La maison des fous, ce n'est pas le Canada, même si cela peut parfois donner cette impression, ce pays ayant un urgent besoin d'une réforme politique complète, "from top to bottom", de la cheffe d'État de ce royaume britannique à ses structures les plus fondamentales (quartiers, villages, etc.). Ce n'est pas non plus l'ONU, avec sa multitude d'instances multi-glottes et poly-nationales (ou est-ce l'inverse?). Peu importe, d'ailleurs, car la Maison des fous, c'est là où vit ma mère depuis quelques années.
Mon père, un avocat à la retraite, est décédé il y a un peu plus de trois ans. Libre penseur, très cultivé, il avait une opinion sur presque tout, habituellement fondée ou très défendable. Il nous impressionnait beaucoup, nous, ses cinq enfants, de par la vigueur et le bon sens de son intellect. Il est mort à 90 ans, entouré des siens, d'usure, essentiellement, i.e. de vieillesse, l'appareil corporel fatigué et diminué, mais l'appareil cérébral intact et lucide jusqu'au dernier instant, alors qu'il succombait à la dernière d'une longue série de pneumonies.
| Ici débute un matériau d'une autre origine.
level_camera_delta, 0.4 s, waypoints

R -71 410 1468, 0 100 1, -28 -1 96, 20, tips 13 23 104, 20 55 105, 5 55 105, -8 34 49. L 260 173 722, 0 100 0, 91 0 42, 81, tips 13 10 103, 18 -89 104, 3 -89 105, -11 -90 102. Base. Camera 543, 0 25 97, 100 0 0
Ma mère, pour sa part, était une femme forte et énergique, infatigable,
  • capable de torcher cinq enfants pas toujours très sages et souvent trop turbulents; 
  • capable aussi de s'occuper d'une maison, d'en faire un foyer accueillant, vivant et chaleureux, d'une façon impeccable et irréprochable; 
  • capable également de penser toujours aux autres d'abord, comme une vraie infirmière doit le faire, 
  • capable encore de travailler dur, très dur, sans arrêt; 
  • capable enfin d'assumer des responsabilités, en tant que responsable de plancher dans un établissement de santé, le Foyer du Bonheur, sur le boulevard Émond, secteur Hull, à Gatineau.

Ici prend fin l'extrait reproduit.